In most projects, however, it turns out that the active team of developers who are actually committing code and addressing issues from the list above, tend to be in the size range of only five to ten people.
So we ask
- Where are the other 190 developers? and
- Why is it that they are not fixing our bugs?
and the answer that comes to mind is that it is our fault that they are not here, because we haven’t work hard enough on creating the mechanisms for
- Motivating them
- Training them
- Mentoring them
- Empowering them by giving them responsibilities
In particular, we tend to make the following two mistakes
- Not providing enough motivation for new users to become developers and to be engaged in the community
- Not being able to rapidly absorb, engage and retain the motivated users that appear from time to time
Of course, this is not just a matter of gathering a crowd of two hundred people. Fred Brooks explained to us long ago, in his book The Mythical Man Month that simply adding more people to a project is not going to make it go any faster. Just having more people is not the answer. A social infrastructure and a software process are also required.
We have seen living demonstrations that well managed communities can allocate most of their contributors to useful tasks and can manage to coordinate them effectively. For example: The Wikipedians managed to coordinate six million people to write in only six years the largest encyclopedia in history. They did so by using a core organization that for most of its history didn’t have any full-time employee and that, at its peak, only had about ten full-time people. The key to success is to put in place a distributed organization that will allow those willing and able to make their contributions without being jammed by unnecessary protocols.
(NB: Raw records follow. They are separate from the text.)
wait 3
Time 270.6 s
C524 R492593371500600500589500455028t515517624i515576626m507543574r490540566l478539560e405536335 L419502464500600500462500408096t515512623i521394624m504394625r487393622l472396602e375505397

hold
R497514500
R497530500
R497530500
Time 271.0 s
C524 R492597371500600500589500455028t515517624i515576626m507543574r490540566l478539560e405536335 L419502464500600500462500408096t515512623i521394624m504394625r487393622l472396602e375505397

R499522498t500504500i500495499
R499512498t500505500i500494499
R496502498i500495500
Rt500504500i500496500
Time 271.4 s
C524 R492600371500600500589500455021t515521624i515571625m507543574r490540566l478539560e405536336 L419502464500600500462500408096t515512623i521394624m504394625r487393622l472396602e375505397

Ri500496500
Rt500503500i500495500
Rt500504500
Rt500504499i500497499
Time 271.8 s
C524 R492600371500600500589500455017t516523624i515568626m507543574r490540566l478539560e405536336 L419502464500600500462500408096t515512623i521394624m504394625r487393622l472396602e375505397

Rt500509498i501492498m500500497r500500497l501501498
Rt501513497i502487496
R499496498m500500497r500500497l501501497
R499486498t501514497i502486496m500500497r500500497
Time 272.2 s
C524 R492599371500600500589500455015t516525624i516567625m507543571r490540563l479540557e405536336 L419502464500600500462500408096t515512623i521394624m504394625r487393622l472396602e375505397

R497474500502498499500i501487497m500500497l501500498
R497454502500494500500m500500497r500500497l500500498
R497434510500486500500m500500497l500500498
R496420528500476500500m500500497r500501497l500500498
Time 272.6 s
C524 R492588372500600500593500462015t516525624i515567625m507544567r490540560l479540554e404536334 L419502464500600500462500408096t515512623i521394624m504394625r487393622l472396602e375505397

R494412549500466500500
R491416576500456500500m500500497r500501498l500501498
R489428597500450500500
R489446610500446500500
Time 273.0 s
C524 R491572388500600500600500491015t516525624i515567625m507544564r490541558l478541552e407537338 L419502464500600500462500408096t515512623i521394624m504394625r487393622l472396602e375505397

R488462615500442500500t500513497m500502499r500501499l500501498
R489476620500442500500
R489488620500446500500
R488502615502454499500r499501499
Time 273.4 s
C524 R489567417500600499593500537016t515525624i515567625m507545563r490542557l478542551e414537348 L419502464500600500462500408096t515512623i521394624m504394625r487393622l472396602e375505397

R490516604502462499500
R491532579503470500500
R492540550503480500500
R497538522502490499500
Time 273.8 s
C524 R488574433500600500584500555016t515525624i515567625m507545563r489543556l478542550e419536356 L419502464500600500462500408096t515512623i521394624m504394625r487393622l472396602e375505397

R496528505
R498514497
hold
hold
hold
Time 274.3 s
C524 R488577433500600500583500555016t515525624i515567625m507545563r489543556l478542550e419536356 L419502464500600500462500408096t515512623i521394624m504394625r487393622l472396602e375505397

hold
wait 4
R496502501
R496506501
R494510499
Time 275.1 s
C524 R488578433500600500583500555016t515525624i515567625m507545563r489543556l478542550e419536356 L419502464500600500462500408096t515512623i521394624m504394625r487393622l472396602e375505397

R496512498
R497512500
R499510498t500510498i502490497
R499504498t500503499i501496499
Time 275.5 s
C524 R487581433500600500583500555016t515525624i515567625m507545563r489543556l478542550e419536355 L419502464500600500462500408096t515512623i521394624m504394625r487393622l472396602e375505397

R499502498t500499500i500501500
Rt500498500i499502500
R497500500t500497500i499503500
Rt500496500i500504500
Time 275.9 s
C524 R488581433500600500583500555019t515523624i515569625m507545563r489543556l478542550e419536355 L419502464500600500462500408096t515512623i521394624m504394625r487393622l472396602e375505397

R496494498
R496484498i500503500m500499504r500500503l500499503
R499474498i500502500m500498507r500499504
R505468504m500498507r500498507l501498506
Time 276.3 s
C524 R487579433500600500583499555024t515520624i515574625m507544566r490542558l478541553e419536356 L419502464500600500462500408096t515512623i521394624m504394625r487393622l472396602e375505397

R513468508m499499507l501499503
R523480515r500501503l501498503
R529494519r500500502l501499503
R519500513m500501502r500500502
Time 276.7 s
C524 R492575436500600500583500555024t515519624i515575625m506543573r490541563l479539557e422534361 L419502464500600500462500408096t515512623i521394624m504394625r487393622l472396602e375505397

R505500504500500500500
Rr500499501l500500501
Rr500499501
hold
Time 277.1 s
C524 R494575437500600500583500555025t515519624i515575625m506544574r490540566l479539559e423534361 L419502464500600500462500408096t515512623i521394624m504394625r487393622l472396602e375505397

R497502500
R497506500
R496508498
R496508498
How can we replicate this in our software projects?
I don’t have the answer to that, but I can list some of the things that get in our way, and hope that a smarter person can see a solution pattern in there.
When confronted with a volunteer who offers her/his time to the project we don’t know if she/he
- Has the required programming skills
- Has the mentality for team work
- Has the discipline to follow a software quality process
- Has the commitment to stay around for long enough to justify our time training them
and we know that it will cost us a lot of time to try to find out the answer to each one of those questions above. Unless, of course, this newcomer happens to be endorsed by someone we know and whose judgement we trust.
We have seen in the past, how disruptive it can be for a project to bring someone on board who fails on any of the points above. I certainly don’t want to have to teach a newcomer what a C pointer is, or spend time explaining the reasons why some C++ classes use that funny “&” symbol. But, I’d rather do that than have to deal with a good programmer who doesn’t want to work with others in the community, or who doesn’t care about the quality of the software and its long term maintenance.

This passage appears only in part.